Maude> srew (0)[nil] (1)[nil] (2)[3 2 1] using match (0)[nil] (2)[3 2 1] . 
 
No solution.
     

Maude> srew in HANOI : (0)[nil] (1)[nil] (2)[3 2 1] using amatch 3 L1 1 . 
 
Solution 1 
result Hanoi: (0)[nil] (1)[nil] (2)[3 2 1] 
 
No more solutions.
     

10.1.1 Basic control combinators

To control the flow of rule execution some combinators are defined. Let $\alpha$, $\beta$ and $\gamma$ represent arbitrary strategy expressions.

1.

The concatenation $\alpha \mathtt{\text{;}}\beta$ executes the strategy $\alpha$ and then the strategy $\beta$ on each $\alpha$ result.

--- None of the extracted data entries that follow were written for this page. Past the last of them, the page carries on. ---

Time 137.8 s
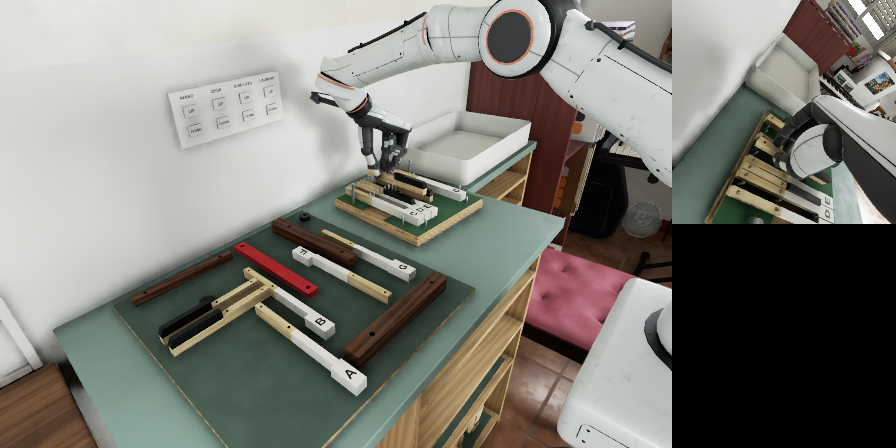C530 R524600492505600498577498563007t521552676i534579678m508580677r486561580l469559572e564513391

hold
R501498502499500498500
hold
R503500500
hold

In our example, we can move twice using the strategy move ; move.

Maude> srew (0)[3 2 1] (1)[nil] (2)[nil] using move ; move . 
 
Solution 1 
result Hanoi: (0)[3 2 1] (1)[nil] (2)[nil] 
 
Solution 2 
result Hanoi: (0)[3] (1)[1] (2)[2] 
 
Solution 3 
result Hanoi: (0)[3 2] (1)[nil] (2)[1] 
 
Solution 4 
result Hanoi: (0)[3] (1)[2] (2)[1] 
 
Solution 5 
result Hanoi: (0)[3 2] (1)[1] (2)[nil] 
 
No more solutions.
       

Notice that the initial state appears first in the solutions. This suggest why the initial rewrite command did not terminate.

2.

The disjunction or alternative $\alpha \mathtt{\text{|}}\beta$ executes $\alpha$ or $\beta$. In other words, the results of $\alpha \mathtt{\text{|}}\beta$ are both those of $\alpha$ and those of $\beta$.

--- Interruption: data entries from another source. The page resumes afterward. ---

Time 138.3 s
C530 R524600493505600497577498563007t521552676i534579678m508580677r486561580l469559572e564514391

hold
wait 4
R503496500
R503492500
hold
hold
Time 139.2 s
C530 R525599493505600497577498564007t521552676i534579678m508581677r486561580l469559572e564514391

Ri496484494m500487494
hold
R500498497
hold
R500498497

Maude> srew (0)[3 2] (1)[1] (2)[nil] using move[S <- 0] | move[T <- 0] . 
 
Solution 1 
result Hanoi: (0)[3 2 1] (1)[nil] (2)[nil] 
 
Solution 2 
result Hanoi: (0)[3] (1)[1] (2)[2] 
 
No more solutions.
       

3.

The iteration $\alpha$* runs $\alpha$ zero or more times consecutively. If we issue the command

Maude> srew (0)[3 2 1] (1)[nil] (2)[nil] using move * . 
 
Solution 1 
result Hanoi: (0)[3 2 1] (1)[nil] (2)[nil] 
... 
 
Solution 27 
result Hanoi: (0)[nil] (1)[1] (2)[3 2] 
 
No more solutions.
       

we obtain the 27 admissible states, where the disks in each post are in the correct order.

4.

The concatenation, alternative, and iteration combinators resemble the similar constructors for regular expressions. The empty word and empty language constants are here represented by the idle and fail operators. The result of applying idle is always the initial term, while fail generates no solution.

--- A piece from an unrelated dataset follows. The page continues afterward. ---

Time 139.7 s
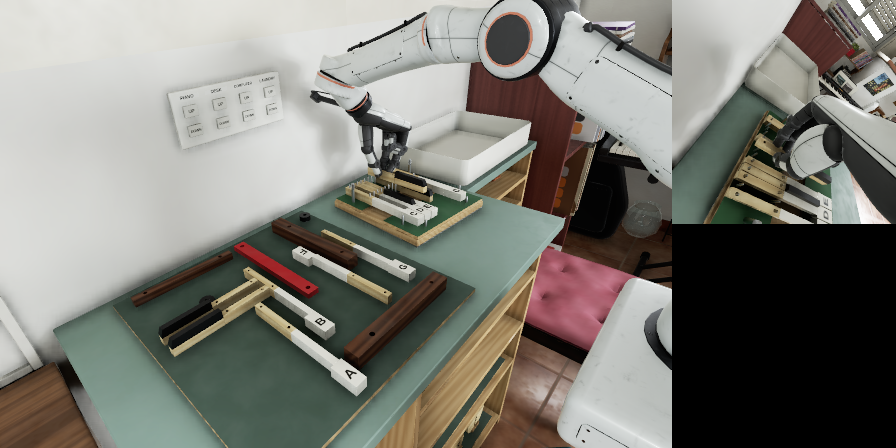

Maude> srew (0)[3 2 1] using idle . 
 
Solution 1 
result Post: (0)[3 2 1] 
 
No more solutions. 
 
Maude> srew (0)[3 2 1] using fail . 
 
No solution.
       

In a wider sense, we say that a strategy fails when no solution is obtained. Failures can happen in less explicit situations like vacuous rule applications, unsatisfied tests, etc.

5.

A conditional strategy is written $\alpha \mathtt{\text{?}}\beta \mathtt{\text{:}}\gamma$. It executes $\alpha$ and then $\beta$ on its results, but if $\alpha$ does not produce any, it executes $\gamma$ on the initial term. That is, $\alpha$ is the condition; $\beta$ the positive branch, which applies to the results of $\alpha$; and $\gamma$ the negative branch, which is applied only if $\alpha$ fails.

For example, we can instruct the monks to move disks to the first and second tower only if no disk can be moved to the target post. In this way, we obtain only 21 results out of 27.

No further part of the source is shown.